Imagine you have a set of five elements (A-E) with some numeric values of a measured property (several observations for each element):
A = {100, 110, 120, 130}
B = {110, 100, 110, 120, 90}
C = { 90, 110, 120, 100}
D = {120, 100, 120, 110, 110, 120}
E = {110, 120, 120, 110, 120}
First, I have to detect if there are significant differences on the average levels. So I run a one way ANOVA using the Statistical package provided by Apache Commons Math. No problems so far, I obtain a boolean that tells me whether differences are found or not.
Second, if differences are found, I need to know the element (or elements) that is different from the rest. I plan to use unpaired t-tests, comparing each pair of elements (A with B, A with C .... D with E), to know if an element is different than the other. So, at this point I have the information of the list of elements that present significant differences with others, for example:
C is different than B
C is different than D
But I need a generic algorithm to efficiently determine, with that information, what element is different than the others (C in the example, but could be more than one).
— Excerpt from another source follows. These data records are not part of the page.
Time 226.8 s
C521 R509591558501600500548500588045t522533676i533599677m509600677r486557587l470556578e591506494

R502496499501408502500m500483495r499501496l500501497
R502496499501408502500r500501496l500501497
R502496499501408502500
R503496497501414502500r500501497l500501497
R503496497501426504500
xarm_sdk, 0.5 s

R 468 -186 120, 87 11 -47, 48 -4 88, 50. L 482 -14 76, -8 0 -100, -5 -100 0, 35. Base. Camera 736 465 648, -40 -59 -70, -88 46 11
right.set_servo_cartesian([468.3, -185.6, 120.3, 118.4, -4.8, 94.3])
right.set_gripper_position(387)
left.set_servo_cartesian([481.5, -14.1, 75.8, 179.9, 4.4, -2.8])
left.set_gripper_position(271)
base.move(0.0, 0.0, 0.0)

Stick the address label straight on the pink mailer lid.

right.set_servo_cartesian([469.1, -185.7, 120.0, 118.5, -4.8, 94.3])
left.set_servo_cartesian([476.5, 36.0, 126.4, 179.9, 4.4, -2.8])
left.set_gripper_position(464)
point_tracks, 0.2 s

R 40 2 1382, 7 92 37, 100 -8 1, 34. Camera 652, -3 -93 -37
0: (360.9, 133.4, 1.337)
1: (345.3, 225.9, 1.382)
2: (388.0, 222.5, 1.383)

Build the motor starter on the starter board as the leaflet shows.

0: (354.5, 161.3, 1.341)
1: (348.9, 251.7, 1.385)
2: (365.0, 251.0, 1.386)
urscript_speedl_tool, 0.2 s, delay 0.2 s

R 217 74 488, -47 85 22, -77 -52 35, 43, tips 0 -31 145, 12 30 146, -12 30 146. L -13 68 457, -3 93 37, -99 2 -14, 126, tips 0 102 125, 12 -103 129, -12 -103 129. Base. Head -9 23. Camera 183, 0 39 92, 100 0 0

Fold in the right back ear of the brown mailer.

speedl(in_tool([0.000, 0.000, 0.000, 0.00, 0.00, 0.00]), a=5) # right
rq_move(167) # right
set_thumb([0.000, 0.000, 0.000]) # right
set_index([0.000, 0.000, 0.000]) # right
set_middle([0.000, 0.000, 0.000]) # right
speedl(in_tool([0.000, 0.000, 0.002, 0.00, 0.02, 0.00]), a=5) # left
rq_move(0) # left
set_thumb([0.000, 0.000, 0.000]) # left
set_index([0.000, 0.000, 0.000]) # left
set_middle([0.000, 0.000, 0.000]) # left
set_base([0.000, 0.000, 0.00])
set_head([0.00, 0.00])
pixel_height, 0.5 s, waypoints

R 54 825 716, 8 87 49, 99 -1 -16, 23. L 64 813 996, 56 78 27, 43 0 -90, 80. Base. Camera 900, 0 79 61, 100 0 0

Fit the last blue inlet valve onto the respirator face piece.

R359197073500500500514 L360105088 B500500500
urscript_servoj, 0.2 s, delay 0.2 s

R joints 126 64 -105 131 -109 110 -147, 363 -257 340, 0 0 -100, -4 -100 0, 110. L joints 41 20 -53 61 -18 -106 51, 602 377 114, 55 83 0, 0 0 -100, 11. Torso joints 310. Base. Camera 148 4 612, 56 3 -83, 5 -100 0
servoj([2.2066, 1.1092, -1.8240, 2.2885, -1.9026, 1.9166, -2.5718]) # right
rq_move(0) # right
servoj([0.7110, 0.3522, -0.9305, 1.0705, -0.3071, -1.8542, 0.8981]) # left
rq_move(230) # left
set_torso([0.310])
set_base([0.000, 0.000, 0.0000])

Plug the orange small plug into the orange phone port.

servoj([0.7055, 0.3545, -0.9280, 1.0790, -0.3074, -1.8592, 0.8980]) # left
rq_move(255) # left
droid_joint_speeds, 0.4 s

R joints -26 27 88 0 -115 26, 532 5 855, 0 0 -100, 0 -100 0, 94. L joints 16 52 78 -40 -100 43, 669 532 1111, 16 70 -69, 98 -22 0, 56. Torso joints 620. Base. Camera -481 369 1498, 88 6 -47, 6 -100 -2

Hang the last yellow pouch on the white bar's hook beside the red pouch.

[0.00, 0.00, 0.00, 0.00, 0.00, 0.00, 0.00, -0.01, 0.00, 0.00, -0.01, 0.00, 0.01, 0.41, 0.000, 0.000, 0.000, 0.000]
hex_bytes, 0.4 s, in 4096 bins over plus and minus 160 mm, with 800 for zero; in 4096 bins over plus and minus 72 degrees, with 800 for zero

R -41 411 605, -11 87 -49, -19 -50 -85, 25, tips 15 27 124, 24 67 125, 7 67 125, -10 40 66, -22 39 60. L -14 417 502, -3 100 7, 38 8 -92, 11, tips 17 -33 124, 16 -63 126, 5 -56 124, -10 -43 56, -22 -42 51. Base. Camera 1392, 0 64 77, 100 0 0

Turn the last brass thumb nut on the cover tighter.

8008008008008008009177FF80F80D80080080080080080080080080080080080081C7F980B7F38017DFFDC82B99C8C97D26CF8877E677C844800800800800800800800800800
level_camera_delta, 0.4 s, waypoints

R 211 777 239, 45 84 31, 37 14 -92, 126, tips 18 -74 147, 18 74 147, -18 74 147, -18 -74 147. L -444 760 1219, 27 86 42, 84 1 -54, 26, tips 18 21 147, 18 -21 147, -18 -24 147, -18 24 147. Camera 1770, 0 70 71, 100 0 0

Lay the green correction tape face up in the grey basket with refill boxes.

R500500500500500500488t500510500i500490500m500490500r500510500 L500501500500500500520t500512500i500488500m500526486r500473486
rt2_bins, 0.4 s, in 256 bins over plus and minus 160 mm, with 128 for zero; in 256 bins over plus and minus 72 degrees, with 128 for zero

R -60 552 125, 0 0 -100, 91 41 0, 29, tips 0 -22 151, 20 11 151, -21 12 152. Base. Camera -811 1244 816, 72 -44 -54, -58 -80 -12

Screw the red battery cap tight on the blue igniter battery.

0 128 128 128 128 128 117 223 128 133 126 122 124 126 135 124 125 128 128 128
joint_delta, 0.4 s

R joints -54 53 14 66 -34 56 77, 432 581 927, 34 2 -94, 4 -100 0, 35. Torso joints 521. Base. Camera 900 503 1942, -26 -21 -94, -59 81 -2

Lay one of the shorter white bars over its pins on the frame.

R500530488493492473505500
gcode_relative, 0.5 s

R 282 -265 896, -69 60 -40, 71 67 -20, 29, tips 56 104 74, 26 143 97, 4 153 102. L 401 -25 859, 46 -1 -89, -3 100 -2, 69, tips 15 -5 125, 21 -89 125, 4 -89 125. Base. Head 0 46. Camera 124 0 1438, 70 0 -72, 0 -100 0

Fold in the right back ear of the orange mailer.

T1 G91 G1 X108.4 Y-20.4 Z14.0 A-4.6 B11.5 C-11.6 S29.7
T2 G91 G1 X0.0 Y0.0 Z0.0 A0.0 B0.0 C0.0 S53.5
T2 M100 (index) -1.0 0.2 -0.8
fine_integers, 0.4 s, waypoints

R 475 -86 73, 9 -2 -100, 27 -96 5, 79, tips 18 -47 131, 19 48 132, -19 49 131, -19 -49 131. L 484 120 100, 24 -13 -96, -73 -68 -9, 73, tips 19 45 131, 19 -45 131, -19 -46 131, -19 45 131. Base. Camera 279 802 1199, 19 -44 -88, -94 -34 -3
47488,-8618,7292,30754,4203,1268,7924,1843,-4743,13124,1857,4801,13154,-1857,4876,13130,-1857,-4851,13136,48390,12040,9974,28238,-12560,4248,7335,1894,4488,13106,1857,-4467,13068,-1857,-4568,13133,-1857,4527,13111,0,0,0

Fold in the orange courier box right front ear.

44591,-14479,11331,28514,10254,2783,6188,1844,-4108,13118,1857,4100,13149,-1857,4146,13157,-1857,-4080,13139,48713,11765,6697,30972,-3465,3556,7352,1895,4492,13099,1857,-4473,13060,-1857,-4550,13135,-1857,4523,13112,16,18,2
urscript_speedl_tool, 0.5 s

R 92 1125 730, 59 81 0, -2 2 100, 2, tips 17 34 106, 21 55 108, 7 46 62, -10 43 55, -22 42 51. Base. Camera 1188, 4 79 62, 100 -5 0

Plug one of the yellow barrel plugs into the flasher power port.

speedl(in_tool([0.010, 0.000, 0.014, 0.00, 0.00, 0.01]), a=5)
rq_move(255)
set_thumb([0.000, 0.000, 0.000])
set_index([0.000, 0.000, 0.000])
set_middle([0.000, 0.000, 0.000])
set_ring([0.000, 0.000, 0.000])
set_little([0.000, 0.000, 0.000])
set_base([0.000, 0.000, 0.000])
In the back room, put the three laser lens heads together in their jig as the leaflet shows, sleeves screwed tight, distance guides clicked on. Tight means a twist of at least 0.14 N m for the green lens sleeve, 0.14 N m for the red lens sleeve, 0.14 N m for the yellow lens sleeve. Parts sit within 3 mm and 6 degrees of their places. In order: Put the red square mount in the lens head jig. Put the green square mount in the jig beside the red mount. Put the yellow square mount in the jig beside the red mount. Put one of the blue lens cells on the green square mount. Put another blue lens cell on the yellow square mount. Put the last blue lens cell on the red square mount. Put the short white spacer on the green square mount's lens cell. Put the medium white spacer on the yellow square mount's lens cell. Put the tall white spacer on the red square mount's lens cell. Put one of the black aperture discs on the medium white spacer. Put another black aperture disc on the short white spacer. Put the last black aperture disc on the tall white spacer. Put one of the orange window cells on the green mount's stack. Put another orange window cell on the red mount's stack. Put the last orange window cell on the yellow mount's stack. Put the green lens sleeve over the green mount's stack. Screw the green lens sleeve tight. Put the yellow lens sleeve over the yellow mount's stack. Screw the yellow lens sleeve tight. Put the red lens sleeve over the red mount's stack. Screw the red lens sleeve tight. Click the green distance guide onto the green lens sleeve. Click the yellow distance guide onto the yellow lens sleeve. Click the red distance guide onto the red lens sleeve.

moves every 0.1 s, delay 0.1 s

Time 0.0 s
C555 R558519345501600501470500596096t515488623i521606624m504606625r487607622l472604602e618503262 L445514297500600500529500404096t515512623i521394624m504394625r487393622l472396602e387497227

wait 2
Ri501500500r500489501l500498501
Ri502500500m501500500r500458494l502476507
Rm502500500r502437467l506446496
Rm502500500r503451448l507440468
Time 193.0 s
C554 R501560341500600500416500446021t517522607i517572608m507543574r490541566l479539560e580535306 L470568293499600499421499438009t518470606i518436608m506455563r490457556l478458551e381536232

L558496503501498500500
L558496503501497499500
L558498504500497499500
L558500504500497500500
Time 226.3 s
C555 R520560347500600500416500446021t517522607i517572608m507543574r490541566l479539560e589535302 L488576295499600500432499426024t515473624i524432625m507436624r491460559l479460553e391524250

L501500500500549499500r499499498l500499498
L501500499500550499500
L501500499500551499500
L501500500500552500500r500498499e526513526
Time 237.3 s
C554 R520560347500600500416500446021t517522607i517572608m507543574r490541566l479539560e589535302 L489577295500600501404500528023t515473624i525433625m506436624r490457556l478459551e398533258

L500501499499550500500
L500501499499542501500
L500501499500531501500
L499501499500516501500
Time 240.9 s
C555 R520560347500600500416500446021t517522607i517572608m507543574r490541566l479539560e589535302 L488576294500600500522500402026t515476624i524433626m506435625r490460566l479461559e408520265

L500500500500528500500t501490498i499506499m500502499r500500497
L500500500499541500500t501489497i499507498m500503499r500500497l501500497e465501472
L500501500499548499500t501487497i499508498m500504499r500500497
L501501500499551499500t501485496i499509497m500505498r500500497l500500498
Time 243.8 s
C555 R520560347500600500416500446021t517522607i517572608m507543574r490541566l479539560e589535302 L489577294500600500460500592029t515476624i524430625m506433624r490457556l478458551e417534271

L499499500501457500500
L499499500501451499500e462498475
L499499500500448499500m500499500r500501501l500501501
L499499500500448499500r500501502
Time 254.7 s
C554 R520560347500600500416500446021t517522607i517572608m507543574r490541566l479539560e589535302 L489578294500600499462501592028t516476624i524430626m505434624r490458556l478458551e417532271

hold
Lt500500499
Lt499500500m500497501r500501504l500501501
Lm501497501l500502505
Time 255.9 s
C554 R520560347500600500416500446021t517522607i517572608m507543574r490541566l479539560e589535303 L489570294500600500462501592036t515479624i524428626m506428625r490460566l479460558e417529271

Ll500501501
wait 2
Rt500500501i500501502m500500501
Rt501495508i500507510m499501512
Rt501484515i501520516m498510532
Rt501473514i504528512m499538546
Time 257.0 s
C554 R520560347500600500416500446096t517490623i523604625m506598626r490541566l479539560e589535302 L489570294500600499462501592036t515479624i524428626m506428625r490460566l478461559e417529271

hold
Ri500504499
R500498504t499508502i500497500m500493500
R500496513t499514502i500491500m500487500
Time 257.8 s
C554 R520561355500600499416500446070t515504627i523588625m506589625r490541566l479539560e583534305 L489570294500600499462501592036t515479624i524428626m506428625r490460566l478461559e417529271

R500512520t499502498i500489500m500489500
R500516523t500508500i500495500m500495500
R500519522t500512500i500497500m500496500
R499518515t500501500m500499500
Leaving statistical issues aside, the question could be (in general terms): "Given the information about equality/inequality of each one of the pairs of elements in a collection, how could you determine the element/s that is/are different from the others?"
Seems to be a problem where graph theory could be applied. I am using Java language for the implementation, if that is useful.
Edit: Elements are people and measured values are times needed to complete a task. I need to detect who is taking too much or too few time to complete the task in some kind of fraud detection system.